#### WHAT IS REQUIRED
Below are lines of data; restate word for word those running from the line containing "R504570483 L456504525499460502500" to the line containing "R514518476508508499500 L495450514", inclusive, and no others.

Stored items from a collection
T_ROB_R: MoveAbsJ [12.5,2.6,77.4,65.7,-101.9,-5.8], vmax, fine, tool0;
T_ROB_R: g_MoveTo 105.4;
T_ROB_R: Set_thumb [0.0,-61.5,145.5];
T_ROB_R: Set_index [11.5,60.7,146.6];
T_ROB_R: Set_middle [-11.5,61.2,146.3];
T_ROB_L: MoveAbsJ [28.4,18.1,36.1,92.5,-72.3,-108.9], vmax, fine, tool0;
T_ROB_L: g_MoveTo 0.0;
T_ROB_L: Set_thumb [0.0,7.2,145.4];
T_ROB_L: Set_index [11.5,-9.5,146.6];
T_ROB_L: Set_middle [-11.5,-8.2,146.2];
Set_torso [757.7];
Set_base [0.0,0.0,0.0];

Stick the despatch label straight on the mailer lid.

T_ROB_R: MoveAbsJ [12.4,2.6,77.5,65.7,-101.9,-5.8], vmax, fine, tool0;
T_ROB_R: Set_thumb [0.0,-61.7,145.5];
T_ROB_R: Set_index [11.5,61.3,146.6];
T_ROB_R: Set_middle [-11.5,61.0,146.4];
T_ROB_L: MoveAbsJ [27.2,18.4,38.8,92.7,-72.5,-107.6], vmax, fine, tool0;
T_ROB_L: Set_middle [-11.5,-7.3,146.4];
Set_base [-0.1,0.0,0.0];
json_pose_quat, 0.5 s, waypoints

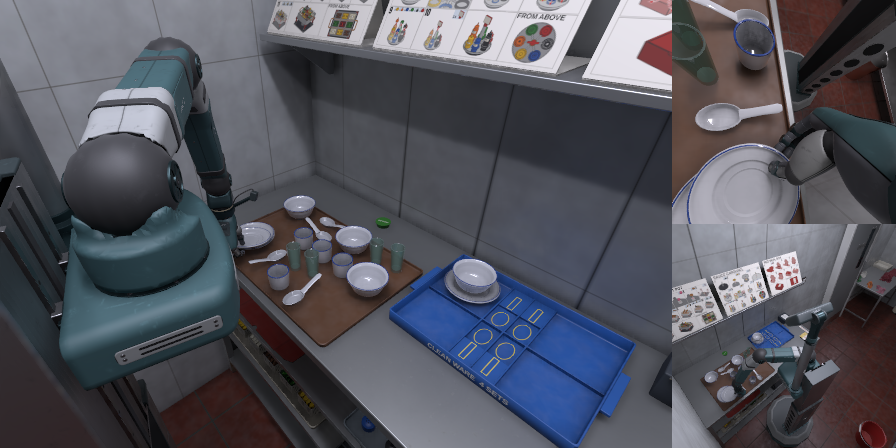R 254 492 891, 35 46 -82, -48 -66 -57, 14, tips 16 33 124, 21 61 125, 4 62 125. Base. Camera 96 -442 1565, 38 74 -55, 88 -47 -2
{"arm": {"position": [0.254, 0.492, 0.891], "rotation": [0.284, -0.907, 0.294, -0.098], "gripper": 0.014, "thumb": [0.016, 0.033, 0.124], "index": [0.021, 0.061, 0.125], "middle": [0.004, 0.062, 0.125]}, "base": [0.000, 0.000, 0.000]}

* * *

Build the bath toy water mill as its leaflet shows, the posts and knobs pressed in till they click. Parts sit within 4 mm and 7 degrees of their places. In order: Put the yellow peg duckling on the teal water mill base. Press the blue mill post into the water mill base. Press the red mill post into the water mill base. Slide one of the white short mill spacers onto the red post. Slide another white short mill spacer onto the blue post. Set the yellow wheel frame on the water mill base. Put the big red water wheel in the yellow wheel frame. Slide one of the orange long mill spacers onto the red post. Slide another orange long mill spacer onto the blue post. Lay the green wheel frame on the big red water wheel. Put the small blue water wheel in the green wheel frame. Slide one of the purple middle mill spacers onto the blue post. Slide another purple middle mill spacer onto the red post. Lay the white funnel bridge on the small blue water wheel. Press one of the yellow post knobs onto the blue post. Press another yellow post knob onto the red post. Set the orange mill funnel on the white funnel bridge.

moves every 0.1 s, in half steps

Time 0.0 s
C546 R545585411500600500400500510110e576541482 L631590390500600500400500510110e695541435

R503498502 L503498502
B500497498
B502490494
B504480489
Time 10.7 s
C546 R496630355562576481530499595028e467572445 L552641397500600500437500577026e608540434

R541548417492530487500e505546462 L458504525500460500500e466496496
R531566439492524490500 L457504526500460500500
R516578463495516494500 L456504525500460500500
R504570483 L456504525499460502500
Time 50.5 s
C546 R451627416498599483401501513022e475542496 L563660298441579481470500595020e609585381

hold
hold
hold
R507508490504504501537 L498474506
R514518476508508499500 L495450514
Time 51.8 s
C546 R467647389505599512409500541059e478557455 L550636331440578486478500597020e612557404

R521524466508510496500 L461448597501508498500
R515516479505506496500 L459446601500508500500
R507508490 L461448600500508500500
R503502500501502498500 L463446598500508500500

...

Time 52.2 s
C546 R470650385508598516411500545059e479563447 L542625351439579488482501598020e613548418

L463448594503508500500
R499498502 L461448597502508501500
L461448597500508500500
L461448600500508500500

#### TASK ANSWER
R504570483 L456504525499460502500
Time 50.5 s
C546 R451627416498599483401501513022e475542496 L563660298441579481470500595020e609585381

hold
hold
hold
R507508490504504501537 L498474506
R514518476508508499500 L495450514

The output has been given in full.